Considering these issues, RFA and MWA have become recognized treatment approaches because of their efficacy, reproducibility, low complication rates, and availability. The benefits of MWA are an improved convection profile, higher constant intratumoral temperatures, faster ablation times, and the ability to use multiple probes to treat multiple lesions simultaneously [24]. MWA target area size and shape may be more consistent and less dependent on the heat-sink effect from vascular structures in proximity of the lesion. RFA has been available for some time and is the more established thermal technique, but lesions with a diameter >2–2.5 cm need multiple overlapping ablations, and a subcapsular or high-risk location of a tumor is considered a relative contraindication to RFA [24]. MWA should be preferred when tumor size is ≥3 cm in diameter or in cases of lesions near to large vessels independently of size. Moreover, MWA can reach larger ablation volumes without a heat-sink effect [24].

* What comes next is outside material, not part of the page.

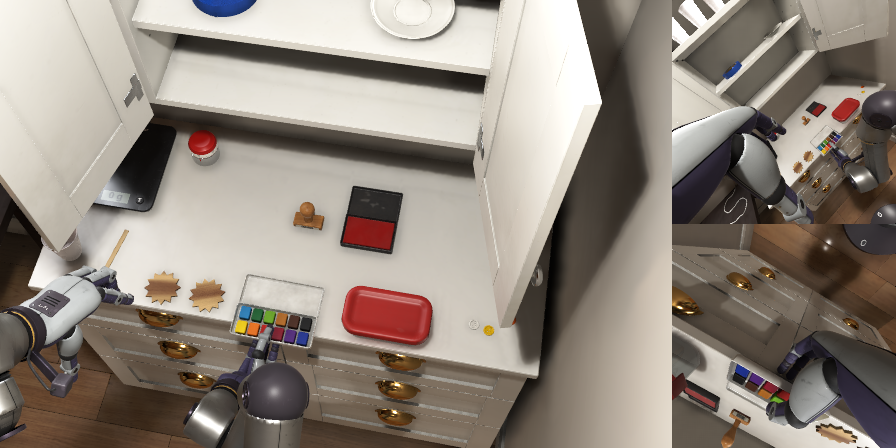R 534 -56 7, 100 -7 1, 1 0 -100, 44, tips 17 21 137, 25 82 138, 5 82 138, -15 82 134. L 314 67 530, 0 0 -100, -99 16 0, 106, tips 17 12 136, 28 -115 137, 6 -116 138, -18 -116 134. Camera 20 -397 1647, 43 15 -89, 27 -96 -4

In contrast to RFA and MWA, IRE and ECT [21,23,39,40] are non-thermal techniques that cause ablation by changing cell membrane permeability using an induced electric field (electroporation). IRE is considered a direct ablation tool, since electroporation is used in an irreversible manner, causing the irreversible permeabilization of the lipid bilayer, the disruption of cellular homeostasis and stimulation of apoptotic pathways, causing death of neoplastic cells. IRE can protect surrounding structures, such as the vessels, and is particularly valuable when the tumor encases major vessels [168,169,170]. ECT is based on cell electroporation combined with administration of a single dose of non-permeant or poorly permeant chemotherapeutic agents [39,40]. Electrical field application to a cell causes a transient and reversible orientation of its polar membrane molecules, with an increase in permeability. This transient increase in permeability allows the chemotherapeutic drugs to enter in the cell, thus increasing the cytotoxic effects of the agents. This local potentiation can increase chemotherapy efficacy [39,40]. Only a small number of studies are available on the efficacy and efficiency of these procedures in liver cancer; however, these could be considered alternative techniques in conditions such as proximity to the great vessels [171,172,173,174,175,176,177].

7. Conclusions

Ablation therapies for HCC and liver metastases have presented a challenge for radiologists, who need to assess the potential for complications related to treatment. To date, RFA and MWA have not been found to be statistically significantly different in terms of mortality or major or minor complication rates. To reduce major complication incidence, patient selection and risk assessment based on lesion evaluation are essential; patients at high-risk for infections, coagulation disorders, and previous abdominal surgery should be evaluated to establish the right cost-benefit ratio for the ablation method. Based on risk, lesion assessment with respect to tumor location in segments IVa or VIII, contact with the gallbladder, proximity of large blood and biliary vessels, proximity to extrahepatic structures, such as the pleura or/and intestine, as well as lesion size, is required in order to define suitable patient management, and to select alternative non-thermal treatment. During the procedure, with respect to surveillance, radiologists should pay attention to complications, such as vascular, biliary, mechanical and infectious complications. Multiphase CT is the imaging tool to choose in an emergency setting. The radiologist should report the technical success, treatment efficacy, and complications. The complications should be assessed according to well-defined classification systems, and these complications should be categorized consistently according to severity and time of occurrence.